Fintech / Stock Broker / Trading Platform

FY2025 Revenue

₹877 Cr

FY2025 PAT

+₹408 Cr

Full Dhan breakdown →

Company B

Solid

Zerodha

Fintech / Stock Broking

Revenue FY2025 (-11.5% from record FY2024)

₹8,810 Cr

PAT, 48% net margin

₹4,232 Cr

Full Zerodha breakdown →

The 30-Second Summary

Dhan and Zerodha look like different companies.

The numbers say they're the same business.

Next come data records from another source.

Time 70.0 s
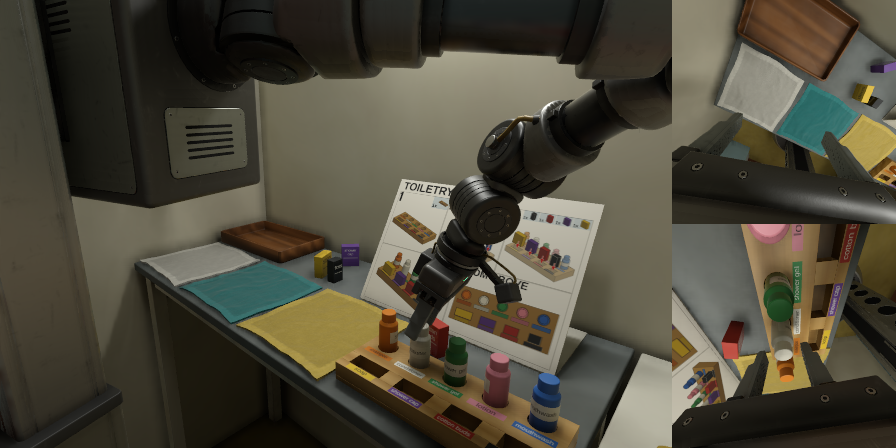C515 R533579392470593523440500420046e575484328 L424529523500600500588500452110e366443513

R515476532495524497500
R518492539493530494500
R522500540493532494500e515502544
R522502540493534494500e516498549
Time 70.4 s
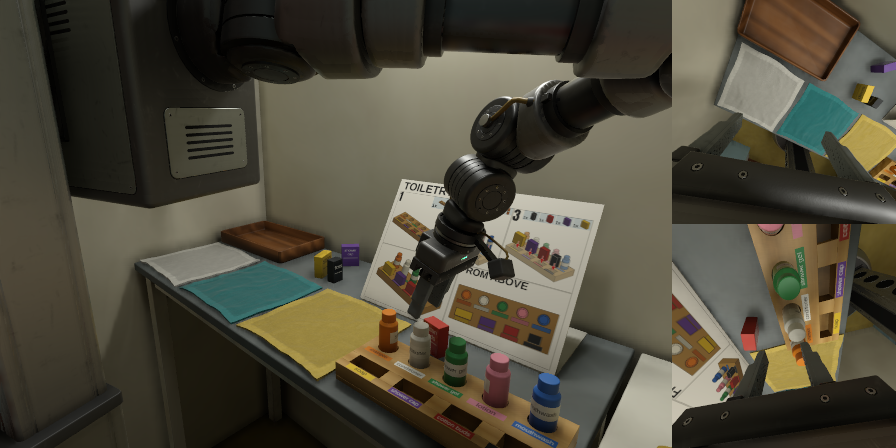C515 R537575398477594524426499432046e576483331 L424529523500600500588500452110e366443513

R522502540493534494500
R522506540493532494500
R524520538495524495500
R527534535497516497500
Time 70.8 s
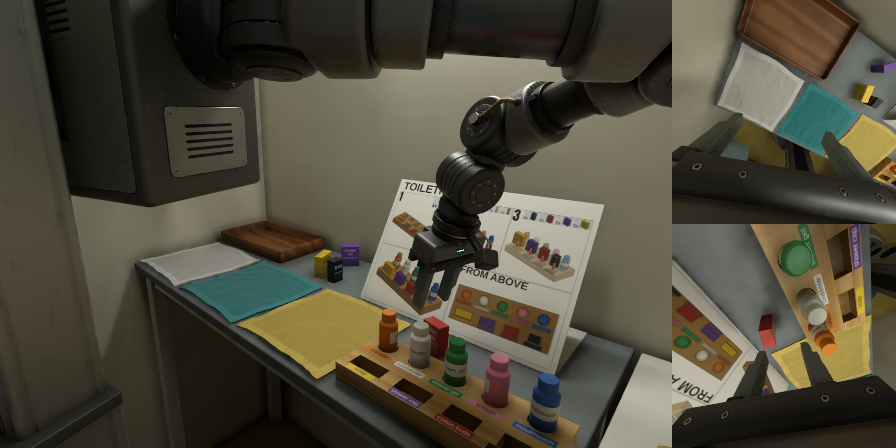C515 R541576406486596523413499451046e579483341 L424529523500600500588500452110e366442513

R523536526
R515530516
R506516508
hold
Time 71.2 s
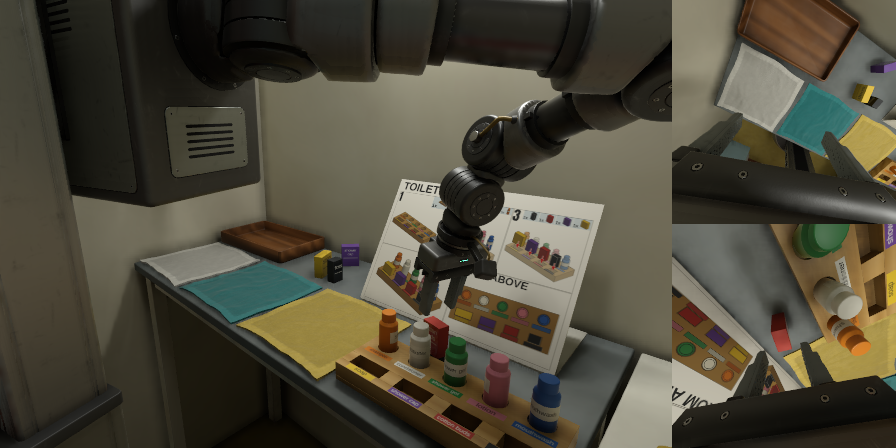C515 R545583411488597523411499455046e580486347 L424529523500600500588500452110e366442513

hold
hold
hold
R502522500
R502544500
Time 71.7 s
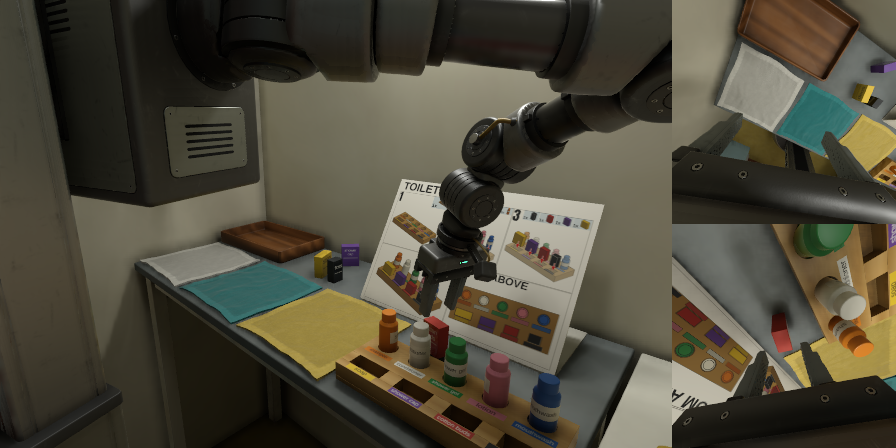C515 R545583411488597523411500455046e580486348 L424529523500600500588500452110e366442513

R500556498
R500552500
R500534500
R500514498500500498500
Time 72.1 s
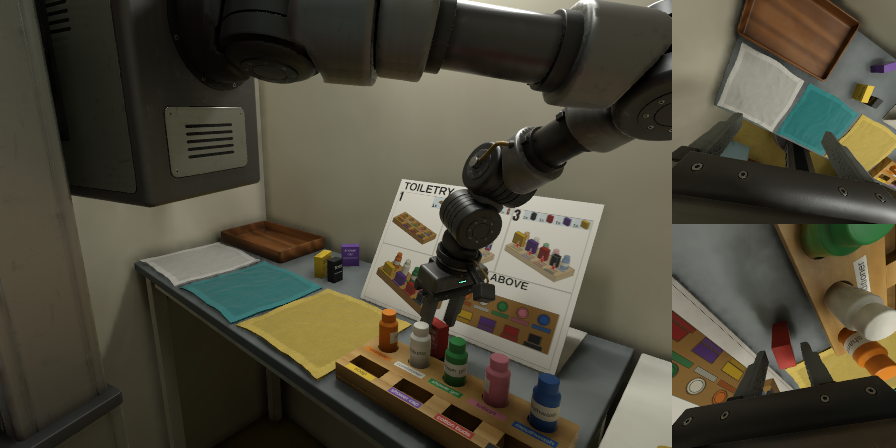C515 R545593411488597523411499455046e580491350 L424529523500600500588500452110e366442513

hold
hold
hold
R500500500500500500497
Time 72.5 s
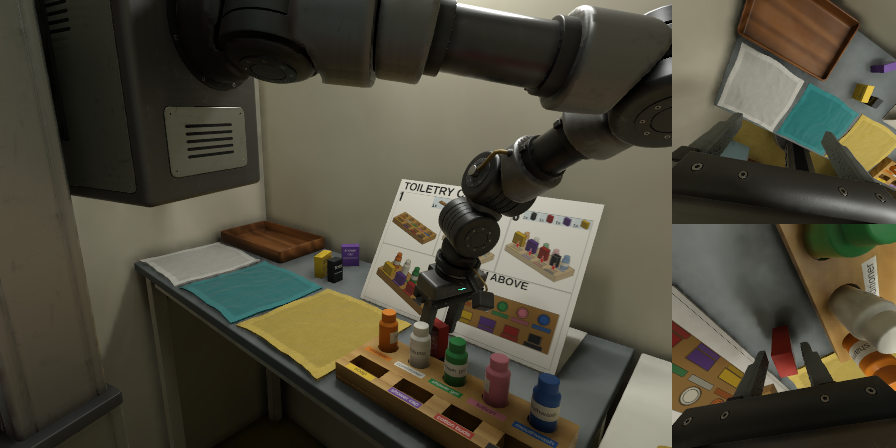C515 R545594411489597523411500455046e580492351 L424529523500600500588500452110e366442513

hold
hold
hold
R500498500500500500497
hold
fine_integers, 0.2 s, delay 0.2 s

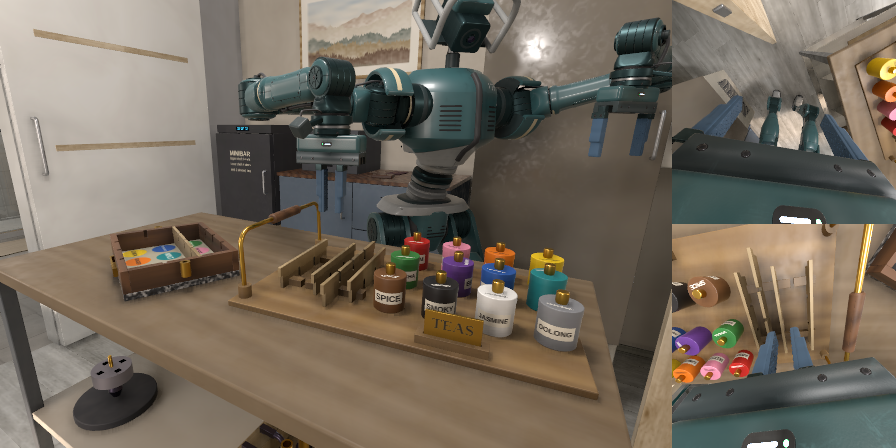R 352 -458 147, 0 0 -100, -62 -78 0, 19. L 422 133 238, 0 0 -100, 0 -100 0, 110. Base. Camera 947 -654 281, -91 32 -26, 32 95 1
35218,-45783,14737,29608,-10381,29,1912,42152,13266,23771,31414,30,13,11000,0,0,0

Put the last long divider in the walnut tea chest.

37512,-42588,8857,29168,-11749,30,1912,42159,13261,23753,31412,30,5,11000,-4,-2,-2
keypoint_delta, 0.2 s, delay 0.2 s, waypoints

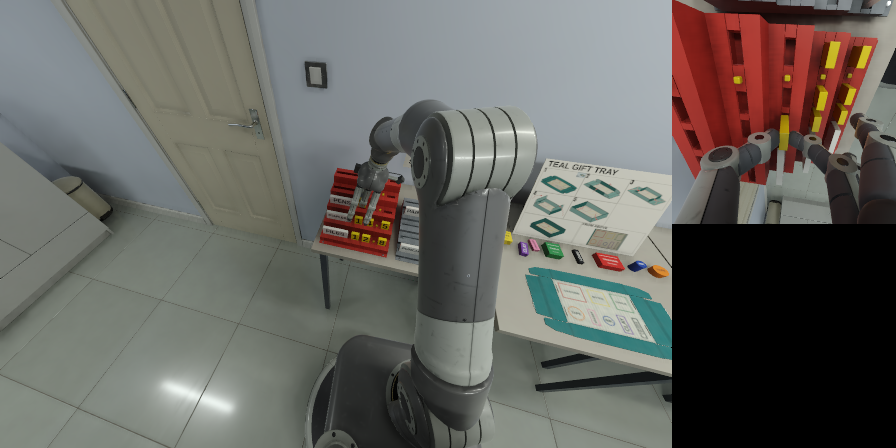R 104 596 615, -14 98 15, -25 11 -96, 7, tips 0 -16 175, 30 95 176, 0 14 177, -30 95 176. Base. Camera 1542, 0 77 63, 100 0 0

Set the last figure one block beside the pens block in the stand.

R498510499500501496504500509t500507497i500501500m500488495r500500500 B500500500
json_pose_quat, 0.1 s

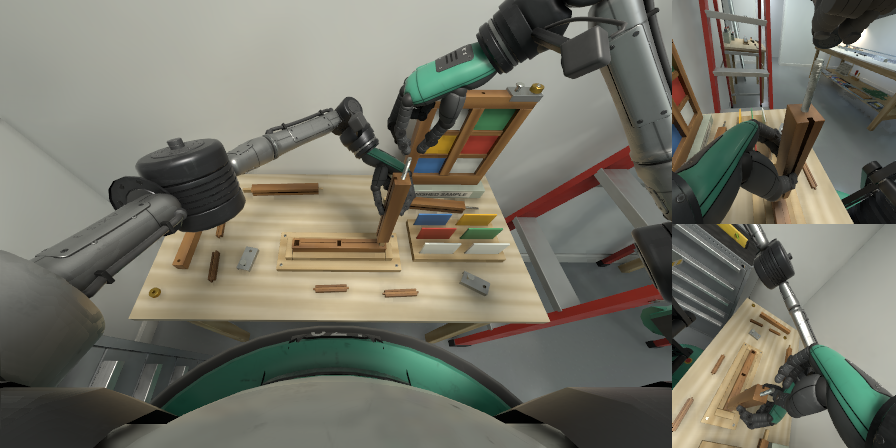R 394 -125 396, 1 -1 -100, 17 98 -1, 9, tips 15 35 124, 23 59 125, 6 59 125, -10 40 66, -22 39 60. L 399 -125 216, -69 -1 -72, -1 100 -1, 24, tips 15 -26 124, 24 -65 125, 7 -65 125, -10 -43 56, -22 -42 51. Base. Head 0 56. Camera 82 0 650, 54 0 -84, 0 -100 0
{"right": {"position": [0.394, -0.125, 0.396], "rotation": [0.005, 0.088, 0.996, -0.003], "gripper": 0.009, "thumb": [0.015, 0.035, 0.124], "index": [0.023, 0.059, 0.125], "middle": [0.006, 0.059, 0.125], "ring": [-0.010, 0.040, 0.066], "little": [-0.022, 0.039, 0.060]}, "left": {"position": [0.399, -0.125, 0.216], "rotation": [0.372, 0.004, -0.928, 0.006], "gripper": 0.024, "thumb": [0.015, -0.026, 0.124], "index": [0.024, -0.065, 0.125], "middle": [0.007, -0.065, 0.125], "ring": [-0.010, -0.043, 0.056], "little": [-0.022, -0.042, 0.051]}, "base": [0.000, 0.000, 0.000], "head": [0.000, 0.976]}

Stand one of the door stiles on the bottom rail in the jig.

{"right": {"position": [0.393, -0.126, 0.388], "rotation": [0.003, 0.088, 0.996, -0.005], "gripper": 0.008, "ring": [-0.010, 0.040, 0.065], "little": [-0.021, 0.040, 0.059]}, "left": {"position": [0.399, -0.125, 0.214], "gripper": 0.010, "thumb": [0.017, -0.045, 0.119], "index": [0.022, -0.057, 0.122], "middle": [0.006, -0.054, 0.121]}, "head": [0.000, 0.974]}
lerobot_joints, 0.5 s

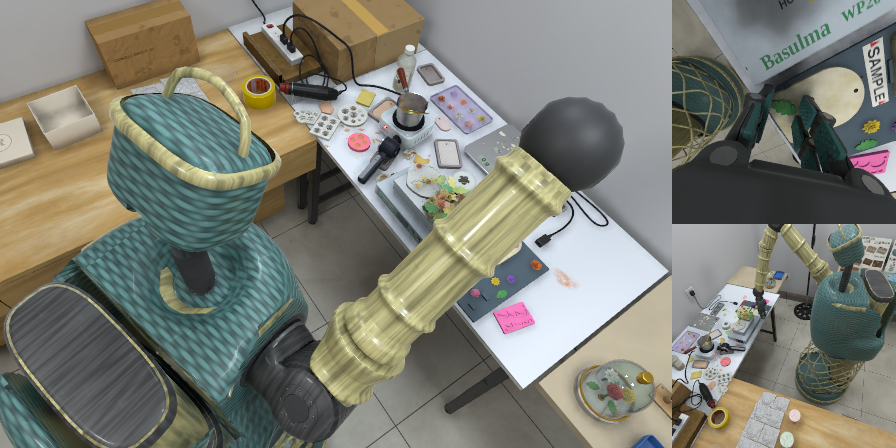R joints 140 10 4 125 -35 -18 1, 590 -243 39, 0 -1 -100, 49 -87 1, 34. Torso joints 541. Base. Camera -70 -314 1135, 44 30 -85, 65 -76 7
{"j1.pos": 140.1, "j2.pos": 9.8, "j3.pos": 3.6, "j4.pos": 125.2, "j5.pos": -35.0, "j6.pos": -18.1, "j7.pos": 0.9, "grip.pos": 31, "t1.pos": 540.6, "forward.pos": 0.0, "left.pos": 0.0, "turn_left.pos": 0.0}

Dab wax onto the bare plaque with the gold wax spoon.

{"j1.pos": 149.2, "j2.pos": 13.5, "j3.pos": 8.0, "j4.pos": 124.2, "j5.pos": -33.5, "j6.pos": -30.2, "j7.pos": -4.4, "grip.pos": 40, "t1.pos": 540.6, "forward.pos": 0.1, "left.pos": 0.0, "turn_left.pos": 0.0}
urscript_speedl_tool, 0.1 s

  • Same margins, both ~47% net.
  • Same model, flat-fee per trade, derivatives-led.
  • Same discipline, zero debt, full corporate cash tax, self-funded growth.
  • Only difference, time.

Zerodha is what happens when this model compounds for a decade. The model is solved. Only time separates them.

Where the Numbers Rhyme

Two brokers in the same regulatory regime can run wildly different P&Ls. Dhan and Zerodha don't.

Net margin (PAT / revenue)

Dhan

46.6%

₹408 Cr profit on ₹877 Cr revenue

Zerodha

48.0%

₹4,232 Cr profit on ₹8,810 Cr revenue

The gap: Both close to half. The unit economics of the flat-fee discount-broking model are essentially identical.

Cash tax paid (full corporate rate)

Dhan

~₹140 Cr

28% of profit; full Indian corporate rate

Zerodha

~₹1,400 Cr

33% of profit; full Indian corporate rate

The gap: Neither has a tax shield. Both report real, taxable profit and pay it in cash.

Capital structure

Dhan

Zero borrowings

self-funded from operating cash

Zerodha

Zero borrowings

self-funded for over a decade

The gap: Identical. Both refuse leverage; both grow from operations.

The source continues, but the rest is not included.